An honest appeal.

Amazon is reaching out to us, the indie authors that comprise their main support in their ongoing battle with the Big 5 publishers. They sent us KDP authors this: readers-united@amazon.com

Please read it and come to your own conclusions. This is the letter I sent to Hachette;s CEO:

 

Hello Mr. Pietsch,

You’re going to be getting a lot of these, so let me get to the point. I would like to hear your side of the story.

Amazon makes a striking argument in your very public dispute: your illegal collusion is fact, and you refused to accept Amazon’s offers to make it easier on us, the authors. (Which I have been following in the media you own so much of, not taking as rote.) You offer no alternative to Amazon’s distribution, other than the brick and mortar store, whereas other major publishers are only now starting to set up online shops. I don’t see how Amazon can restore your preorder/sale buttons without an agreement, not so much a strongarm as a responsible reaction. I don’t like being used as a prybar, and I would like to add Prudence to my Amazon wishlist already.

As a maker and consumer of books, I have witnessed firsthand how traditional publishers like you do business. Your insistence on keeping books at a premium is harmful to the general reading public, as Amazon says. Having books sell for relatively high prices in a store at essentially consignment is insulting and contrary to how people read. A 90 day shelf period, on average, is hardly enough time to gain a following. Furthermore, you exist as a gatekeeper in this industry: if we want to be heard, we have to ask you, the publisher for permission. Your offerings are so often obvious attempts at turning a buck, they’ve turned our popular literary landscape into a wasteland of shiny vampires and entitled metropolitan women. As a Cantonese author with a unique point of view, I have almost no chance at traditional publishing. What’s the demographic on that, something like 3 billion Chinese? We happen to be a very international crowd. That’s a lot of airport sales.

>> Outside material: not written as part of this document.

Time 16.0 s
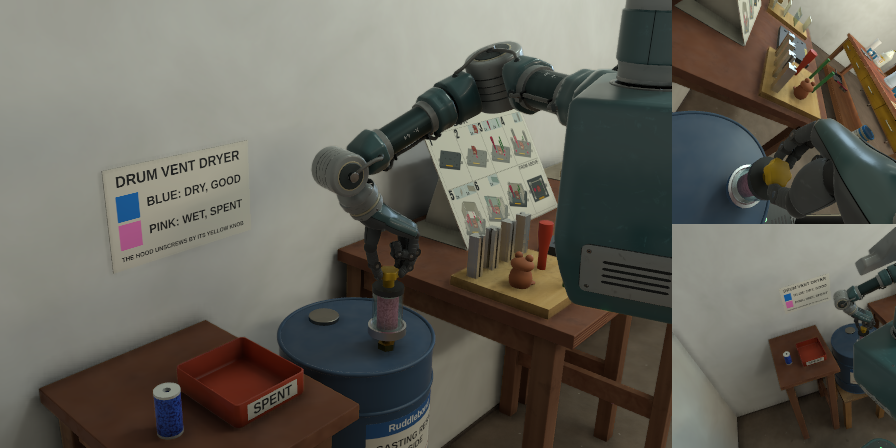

On the other hand, Amazon offers us a way to reach our audience with no time limit, eco-friendly print on demand, and a flexible editing framework. That speaks well for a diverse, vibrant literary landscape. Where else can you get a book about women cavorting with dinosaurs, or straight up fanfiction? Amazon even reached out to us via our email, which just smacks so pleasantly of 2014 IT geekery. Sure, Amazon engages in some shoddy labor and tax dodging, but no company is immune from that. In fact, since publishers are so happy using Amazon as distribution, publishers are complicit.

Amazon wants us to tell you authors are not united on this front, but in a way, we are. As an indie author, I want Amazon to succeed, because I will succeed. Their numbers breakdown is pretty convincing- at a lower price and high readership, a good writer will come out ahead. Your authors likely have a similar argument in your favor. Yet, indie and traditional authors have something in common- we started out as readers. As a reader, I don’t want to pay for something gaudy, printed on 100% recycled, gluten-free paper, with six months of marketing that hypes it up so much disappointment with the actual work is inevitable. Frankly, I don’t like waiting a year or more for the paperback when there’s a hardcover book I want to read. That stuff takes up valuable shelf space. I want my trashy pulp novels, literary magnum opuses and cult favorites at my fingertips, for a decent price.

I have enjoyed Hachette’s work,and I love the authors you choose to support. Yet, your actions to date seem not to agree with your published content. Are you for-profit only, and too much of a dinosaur to see the changes on the horizon? Are you even invested in literature at all? Are you complicit in Lagadere’s attempts to use their media influence to blindside the public in your favor? Mr. Pietsch, in the face of this damning evidence, I have one question for you: What’s your story?